Today’s already not going as planned. I was supposed to get the boys to school, go walking and then take Gavin to Akron Children’s Hospital. Unfortunately, things fell apart rather quickly this morning.
Elliott woke up not feeling well. He’s got a runny nose, sore throat and now a fever. It appears as though he’s spiking a fever because he went from 99°F to almost 101°F in a span of a few maybe 15 minutes. This is most likely nothing but because of the Whooping Cough thing at school, they’re tracking the kids with fevers I guess. That makes sense actually.
Emmett was the one directly exposed and treated with antibiotics. He remains a-symptomatic and so does everyone else in the class, from what I understand.
Anyway, as I said, it’s probably just a cold but because of the circumstances, we’re going to check in with his pediatrician. Again, everyone in our house has been vaccinated and Elliott even had his booster this year. There shouldn’t be anything to worry about. It’s all just precautionary.
Either way, he can’t go to school with a fever and that throws a wrench into today’s plans. Emmett freaks out because Elliott isn’t going. He’s uncomfortable going alone and it happens every time Elliott isn’t at school.
That of course leads to a meltdown and the derailment of the day is officially off to a start.
Lizze will have to stay behind with Elliott while I head to Akron on my own again. It’s certainly not her fault and since she doesn’t drive very much at all, it falls on me to make the drive to all these appointments.
It is what it is.
As all of this is going on, I remembered that Gavin has to have his blood work done this morning and that means my walk is gonna have to take a walk.
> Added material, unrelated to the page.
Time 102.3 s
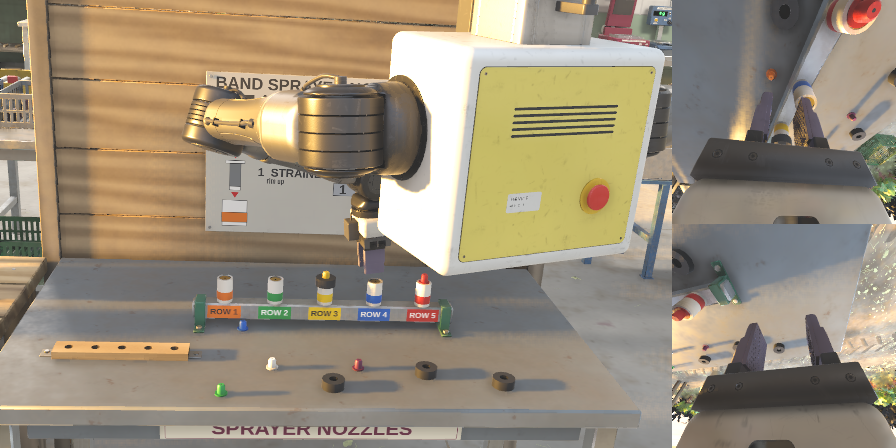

Maybe I can go later on this afternoon but it’s not looking promising. 😔
I was able to go yesterday but it’s been an off month and there’s no way I’ll hit my 80 mile goal like I have the last few months. It’s actually very frustrating for me but there are things outside of my control. There’s actually quite a few things outside of my control.
Anyway, as Autism and Special Needs Parents, we have to be more flexible than most. We have to be able to adapt to what amounts to a very fluid, ever evolving dynamic. This is just one of those times that I have to adapt.